Titanium oxide thin films obtained with physical and chemical vapour deposition methods for optical biosensing purposes.

This work discusses an application of titanium oxide (TiOx) thin films deposited using physical (reactive magnetron sputtering, RMS) and chemical (atomic layer deposition, ALD) vapour deposition methods as a functional coating for label-free optical biosensors. The films were applied as a coating for two types of sensors based on the localised surface plasmon resonance (LSPR) of gold nanoparticles deposited on a glass plate and on a long-period grating (LPG) induced in an optical fibre. Optical and structural properties of the TiOx thin films were investigated and discussed. It has been found that deposition method has a significant influence on optical properties and composition of the films, but negligible impact on TiOx surface silanization effectiveness. A higher content of oxygen with lower Ti content in the ALD films leads to the formation of layers with higher refractive index and slightly higher extinction coefficient than for the RMS TiOx.

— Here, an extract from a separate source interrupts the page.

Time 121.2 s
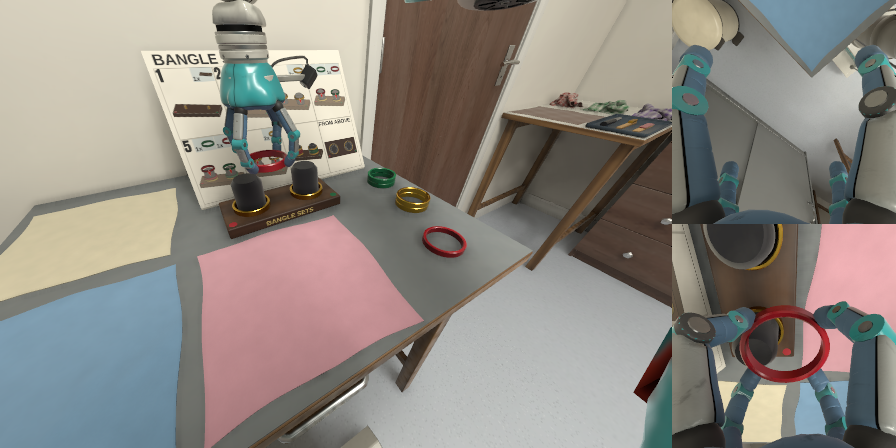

Moreover, application of the TiOx film independently on deposition method enables not only for tuning of the spectral response of the investigated biosensors, but also in case of LSPR for enhancing the ability for biofunctionalization, i.e., TiOx film mechanically protects the nanoparticles and induces change in the biofunctionalization procedure to the one typical for oxides. TiOx coated LSPR and LPG sensors with refractive index sensitivity of close to 30 and 3400nm/RIU, respectively, were investigated. The ability for molecular recognition was evaluated with the well-known complex formation between avidin and biotin as a model system. The shift in resonance wavelength reached 3 and 13.2nm in case of LSPR and LPG sensors, respectively. Any modification in TiOx properties resulting from the biofunctionalization process can be also clearly detected.